Crónica «Por los sitios de la Noche Triste» por Ene Riaño

De vuelta, en la cuadrante periferia. Si cruzas horizontal el puente de Alvarado, ése ser rojobarbado compañero de Cortés, ya estás en la colonia Tabacalera. Nadie grita sus mercancías, éstas expuestas ahí son agarradas por presurosas manos que van rumbo a Tacuba, como aquel espadachín ibero. Cascos y armaduras de hoy en día hay por miles.

No se puede llegar en tren. A pie es una mejor opción, en las angostas plazas entremetidas en los extensos pases peatonales, donde se cruza por la línea con calma o toreando, con riesgo de que un ciclista en contraflujo… Ahí, uno escucha por momentos, además de ensordecedoras sirenas, sabidurías que parecerían insospechadas.


Foto: Cuarto Oscuro

Circulando entre nylons, un hombre da al clavo del persistente comercio sexual de la zona circunferente al Monumento a la Revolución. Y es que de algo tiene que sostenerse la industria hotelera, una vez que Buenavista, la estación donde silbaba el tren se inhabilitó para viajes largos. Lo del por qué travestis aún guarda algo de misterio.

De variado fenotipo, tamaños, anchuras, presupuestos. A cada paso el cuchicheo de su jerga, fuera de cantinas, en semicallejones truculentos, a la puerta de establecimientos representativos de los partidarios tricolores, en la banqueta de la vieja Academia de San Carlos; rumbo al Down Town, ahí están.

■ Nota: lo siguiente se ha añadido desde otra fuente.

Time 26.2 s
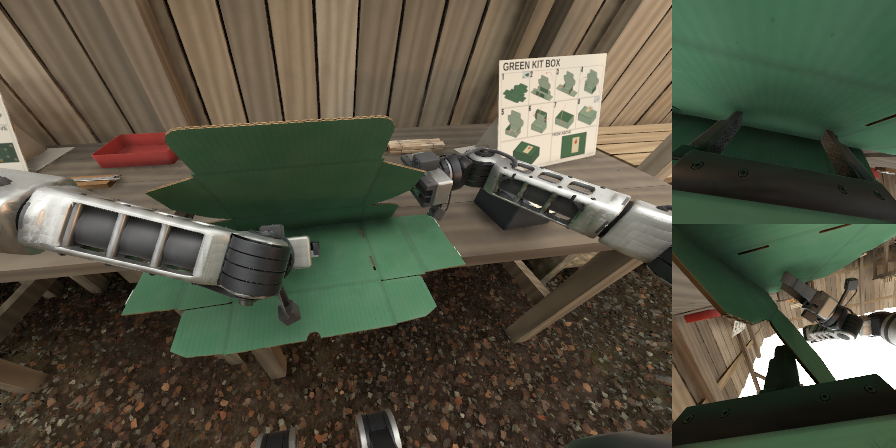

Hacia delante. Avanzar, si los semáforos enloquecieran estaríamos perdidos. Kaos, terrorífico, y tan parecido a ese que casi a diario azules seres no pitufescos causan al obstruir el paso en pro del progresar.


Foto: Cuarto Oscuro

“Uuy, carne maloliente” le escuché decir exasperada a una pequeñina que juzga así su primer adentramiento a esta selva. A eso decía que huele aquí. A carne mal oliente, sí, pero ya no de españoles que aquí se quedaron muertos por montón hace 496 años y tantos.

Desdichados somos y nos convertimos en furias a la más leve obstrucción de Reforma, estructural pasaje con enanos rascacielos a imitación. El máximo paseo se insiste ha de conservarse como postal incrustada, como falsa estampa.

Mas cada día 28 se ve empañado el inicio de su recorrido turístico con romerías arremolinadas a las afueras de un viejo recinto de veneración, donde empezaron a caer, en vendetta del Tóxcatl, los blandos cuerpos cual blancas espigas de la caña. San Hipólito se ha hecho un Judas quemado de verde, sobre todo en octubre, entre danzas sincréticas.

El olor a orines emana, es la casa de los sin techo, ellos son los dueños y amos que de día prestan a ambulantes y peatones la vía por la que también los tlaxcaltecas, esos aberrantes catalogados de traidores cual Santa Anna y compañía, se caían ante la ofensiva de la herida Tenochtitlan.

Fue el marqués Pedro de Alvarado el motivo de la masacre; él, que antes y después también masacró; él, el resplandeciente Tonatiuh, el Sol que sin cortes se abalanzó. No sabía de jerarquías o si sí, se olvidó de ellas una vez que don Hernando se largó a la afrenta contra Pánfilo de Narváez. Ya después un tal Lope de Aguirre se habría afanado sin triunfo en seguir el malejemplo.

Hombres, caballos y oro hundidos ante la fangosidad de lluvia inclemente y lacustre. Enterrados en lodo con oro que les recordaría en la otra vida la grandeza del último aliento, el tesoro de Axayácatl.

¿Quién fue el que lloró bajo el árbol, quiénes lo rodeaban? No los virulentos. Para ellos, los entonces imperialistas tenochcas, fue una noche alegre, tal vez la última memorable, en la que se creyeron, al menos por instantes, todopoderosos, alumbrados por sus protectores que no los habían olvidado, y a los que después tuvieron que travestir, como lo hacen a diario las meretrices callejeras que pueblan ahora el paso.